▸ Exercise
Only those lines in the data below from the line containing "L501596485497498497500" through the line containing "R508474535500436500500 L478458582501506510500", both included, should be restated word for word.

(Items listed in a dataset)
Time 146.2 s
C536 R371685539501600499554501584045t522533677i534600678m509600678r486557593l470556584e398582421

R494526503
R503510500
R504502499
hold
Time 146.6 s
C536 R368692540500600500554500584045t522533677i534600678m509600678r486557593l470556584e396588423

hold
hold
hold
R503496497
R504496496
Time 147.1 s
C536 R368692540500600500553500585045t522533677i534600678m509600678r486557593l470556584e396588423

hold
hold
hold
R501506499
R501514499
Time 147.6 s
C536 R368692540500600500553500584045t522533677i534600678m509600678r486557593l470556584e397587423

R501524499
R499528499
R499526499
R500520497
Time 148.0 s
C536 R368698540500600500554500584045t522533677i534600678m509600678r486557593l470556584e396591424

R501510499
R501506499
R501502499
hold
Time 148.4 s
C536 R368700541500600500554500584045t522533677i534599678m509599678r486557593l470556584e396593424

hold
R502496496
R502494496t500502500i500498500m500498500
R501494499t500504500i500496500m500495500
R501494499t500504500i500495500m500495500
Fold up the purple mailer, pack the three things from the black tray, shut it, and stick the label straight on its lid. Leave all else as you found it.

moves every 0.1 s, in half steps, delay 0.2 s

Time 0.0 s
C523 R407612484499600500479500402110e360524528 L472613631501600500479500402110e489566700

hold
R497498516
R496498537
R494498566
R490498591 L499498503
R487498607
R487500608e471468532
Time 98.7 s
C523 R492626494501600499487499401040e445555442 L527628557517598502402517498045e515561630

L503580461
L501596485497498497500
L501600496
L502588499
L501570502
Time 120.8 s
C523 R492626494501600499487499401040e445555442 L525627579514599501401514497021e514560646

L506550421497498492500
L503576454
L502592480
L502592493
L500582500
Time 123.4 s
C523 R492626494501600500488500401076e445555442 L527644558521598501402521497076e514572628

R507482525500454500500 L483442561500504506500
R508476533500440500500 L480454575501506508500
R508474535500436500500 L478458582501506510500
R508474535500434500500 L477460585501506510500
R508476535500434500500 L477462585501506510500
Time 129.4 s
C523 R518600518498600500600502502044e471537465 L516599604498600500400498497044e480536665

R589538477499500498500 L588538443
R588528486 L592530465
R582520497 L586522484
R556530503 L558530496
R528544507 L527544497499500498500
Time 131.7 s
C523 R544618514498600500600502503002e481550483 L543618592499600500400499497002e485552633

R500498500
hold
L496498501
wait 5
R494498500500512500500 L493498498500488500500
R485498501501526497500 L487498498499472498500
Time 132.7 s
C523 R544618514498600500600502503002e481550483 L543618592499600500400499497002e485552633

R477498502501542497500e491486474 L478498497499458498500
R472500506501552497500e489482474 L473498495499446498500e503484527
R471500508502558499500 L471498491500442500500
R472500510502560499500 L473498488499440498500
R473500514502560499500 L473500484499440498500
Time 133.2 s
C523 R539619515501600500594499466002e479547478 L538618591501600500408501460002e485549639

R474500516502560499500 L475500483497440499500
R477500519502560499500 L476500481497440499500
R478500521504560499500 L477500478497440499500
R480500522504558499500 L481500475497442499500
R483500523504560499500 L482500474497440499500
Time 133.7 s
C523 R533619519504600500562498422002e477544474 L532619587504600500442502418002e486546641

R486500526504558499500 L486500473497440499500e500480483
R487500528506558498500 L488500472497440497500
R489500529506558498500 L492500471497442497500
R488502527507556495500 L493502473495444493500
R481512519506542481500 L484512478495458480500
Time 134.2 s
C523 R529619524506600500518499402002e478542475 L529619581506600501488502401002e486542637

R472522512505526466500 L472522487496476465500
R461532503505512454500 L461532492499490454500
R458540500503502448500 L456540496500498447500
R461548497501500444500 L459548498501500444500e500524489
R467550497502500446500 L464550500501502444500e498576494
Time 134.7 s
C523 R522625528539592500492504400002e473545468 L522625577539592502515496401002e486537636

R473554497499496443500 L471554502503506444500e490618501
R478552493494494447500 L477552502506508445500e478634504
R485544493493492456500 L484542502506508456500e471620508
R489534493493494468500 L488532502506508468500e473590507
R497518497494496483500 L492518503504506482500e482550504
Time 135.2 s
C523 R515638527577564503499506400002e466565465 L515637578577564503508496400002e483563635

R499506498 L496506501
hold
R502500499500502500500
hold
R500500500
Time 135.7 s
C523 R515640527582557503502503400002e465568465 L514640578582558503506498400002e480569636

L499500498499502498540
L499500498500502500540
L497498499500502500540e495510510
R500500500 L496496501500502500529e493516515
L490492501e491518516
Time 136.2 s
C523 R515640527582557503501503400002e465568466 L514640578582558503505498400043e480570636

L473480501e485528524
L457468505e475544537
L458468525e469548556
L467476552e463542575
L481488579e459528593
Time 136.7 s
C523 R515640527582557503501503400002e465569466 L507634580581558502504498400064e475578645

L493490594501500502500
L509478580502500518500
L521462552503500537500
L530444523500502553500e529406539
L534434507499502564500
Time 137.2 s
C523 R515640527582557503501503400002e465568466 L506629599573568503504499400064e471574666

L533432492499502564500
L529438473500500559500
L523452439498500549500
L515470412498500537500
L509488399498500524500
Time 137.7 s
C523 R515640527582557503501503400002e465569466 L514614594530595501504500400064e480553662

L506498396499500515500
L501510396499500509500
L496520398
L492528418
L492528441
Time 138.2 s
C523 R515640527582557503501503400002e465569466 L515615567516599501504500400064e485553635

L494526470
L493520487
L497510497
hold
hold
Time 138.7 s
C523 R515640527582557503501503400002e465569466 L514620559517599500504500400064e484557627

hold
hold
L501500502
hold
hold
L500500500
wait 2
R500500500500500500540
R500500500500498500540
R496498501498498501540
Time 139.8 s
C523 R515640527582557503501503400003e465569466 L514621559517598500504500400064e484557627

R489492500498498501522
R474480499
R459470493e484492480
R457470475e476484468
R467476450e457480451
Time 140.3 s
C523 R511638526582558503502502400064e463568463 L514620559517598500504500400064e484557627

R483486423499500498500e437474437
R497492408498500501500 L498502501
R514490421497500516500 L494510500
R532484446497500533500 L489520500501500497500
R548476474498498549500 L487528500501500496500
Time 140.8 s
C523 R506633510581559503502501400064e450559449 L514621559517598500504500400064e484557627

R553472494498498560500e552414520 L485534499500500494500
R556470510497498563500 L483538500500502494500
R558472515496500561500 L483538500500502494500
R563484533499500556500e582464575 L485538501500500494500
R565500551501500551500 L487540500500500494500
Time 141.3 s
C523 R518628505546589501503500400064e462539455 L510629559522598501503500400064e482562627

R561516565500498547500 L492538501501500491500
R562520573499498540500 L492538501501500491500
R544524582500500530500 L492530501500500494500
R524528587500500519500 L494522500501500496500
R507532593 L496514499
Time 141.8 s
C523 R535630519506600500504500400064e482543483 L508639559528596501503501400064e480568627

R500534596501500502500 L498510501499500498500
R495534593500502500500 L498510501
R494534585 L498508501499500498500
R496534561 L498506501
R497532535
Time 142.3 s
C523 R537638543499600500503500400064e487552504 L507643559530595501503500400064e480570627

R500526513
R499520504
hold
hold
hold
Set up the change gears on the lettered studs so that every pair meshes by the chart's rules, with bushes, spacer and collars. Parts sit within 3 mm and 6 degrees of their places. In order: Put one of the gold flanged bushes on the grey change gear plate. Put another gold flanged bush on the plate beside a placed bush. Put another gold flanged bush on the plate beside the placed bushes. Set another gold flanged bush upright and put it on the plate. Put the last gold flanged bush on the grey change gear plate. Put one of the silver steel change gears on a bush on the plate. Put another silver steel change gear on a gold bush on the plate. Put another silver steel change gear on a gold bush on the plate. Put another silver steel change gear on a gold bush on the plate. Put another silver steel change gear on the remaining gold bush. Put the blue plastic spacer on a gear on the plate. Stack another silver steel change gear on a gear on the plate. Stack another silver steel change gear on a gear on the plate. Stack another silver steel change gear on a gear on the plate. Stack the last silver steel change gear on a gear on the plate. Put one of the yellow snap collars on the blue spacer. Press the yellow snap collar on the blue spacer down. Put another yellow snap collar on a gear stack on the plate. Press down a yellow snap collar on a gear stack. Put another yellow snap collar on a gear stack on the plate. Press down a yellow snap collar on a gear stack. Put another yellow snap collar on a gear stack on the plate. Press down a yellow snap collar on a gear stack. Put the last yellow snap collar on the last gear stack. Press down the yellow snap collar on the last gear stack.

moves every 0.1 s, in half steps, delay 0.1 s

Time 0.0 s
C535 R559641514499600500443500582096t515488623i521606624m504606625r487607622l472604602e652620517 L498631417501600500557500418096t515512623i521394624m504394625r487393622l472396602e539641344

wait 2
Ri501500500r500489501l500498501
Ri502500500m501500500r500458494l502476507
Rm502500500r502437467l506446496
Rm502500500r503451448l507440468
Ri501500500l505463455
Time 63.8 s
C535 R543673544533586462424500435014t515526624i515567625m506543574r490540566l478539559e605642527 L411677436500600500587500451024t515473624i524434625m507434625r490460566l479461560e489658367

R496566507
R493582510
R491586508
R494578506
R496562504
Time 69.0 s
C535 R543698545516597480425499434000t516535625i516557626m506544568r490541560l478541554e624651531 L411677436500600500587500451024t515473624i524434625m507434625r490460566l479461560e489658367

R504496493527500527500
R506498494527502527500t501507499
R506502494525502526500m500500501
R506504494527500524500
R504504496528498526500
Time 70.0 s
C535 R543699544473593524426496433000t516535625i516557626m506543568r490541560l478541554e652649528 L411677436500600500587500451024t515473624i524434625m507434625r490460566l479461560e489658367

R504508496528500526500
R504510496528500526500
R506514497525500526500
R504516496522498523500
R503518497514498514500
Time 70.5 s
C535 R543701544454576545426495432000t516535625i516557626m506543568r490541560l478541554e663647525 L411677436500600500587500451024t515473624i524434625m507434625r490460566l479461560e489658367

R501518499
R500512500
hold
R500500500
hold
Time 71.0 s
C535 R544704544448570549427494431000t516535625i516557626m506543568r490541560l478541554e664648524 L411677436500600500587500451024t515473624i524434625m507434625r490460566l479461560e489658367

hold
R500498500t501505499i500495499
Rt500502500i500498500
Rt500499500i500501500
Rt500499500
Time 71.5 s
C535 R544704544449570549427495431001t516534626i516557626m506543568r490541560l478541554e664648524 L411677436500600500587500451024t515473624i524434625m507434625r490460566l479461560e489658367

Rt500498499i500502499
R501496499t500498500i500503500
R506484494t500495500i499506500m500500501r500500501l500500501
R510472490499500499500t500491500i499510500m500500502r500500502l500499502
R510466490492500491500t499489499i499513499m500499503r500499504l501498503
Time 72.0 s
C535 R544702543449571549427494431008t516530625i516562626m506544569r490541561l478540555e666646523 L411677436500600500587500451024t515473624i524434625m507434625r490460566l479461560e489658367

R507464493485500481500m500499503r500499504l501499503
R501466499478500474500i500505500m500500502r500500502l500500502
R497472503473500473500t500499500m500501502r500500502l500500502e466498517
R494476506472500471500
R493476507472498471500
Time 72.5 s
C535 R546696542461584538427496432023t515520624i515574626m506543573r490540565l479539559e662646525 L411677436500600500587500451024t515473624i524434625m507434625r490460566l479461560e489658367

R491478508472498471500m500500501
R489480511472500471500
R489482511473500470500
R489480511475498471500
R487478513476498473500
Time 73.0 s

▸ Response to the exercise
L501596485497498497500
L501600496
L502588499
L501570502
Time 120.8 s
C523 R492626494501600499487499401040e445555442 L525627579514599501401514497021e514560646

L506550421497498492500
L503576454
L502592480
L502592493
L500582500
Time 123.4 s
C523 R492626494501600500488500401076e445555442 L527644558521598501402521497076e514572628

R507482525500454500500 L483442561500504506500
R508476533500440500500 L480454575501506508500
R508474535500436500500 L478458582501506510500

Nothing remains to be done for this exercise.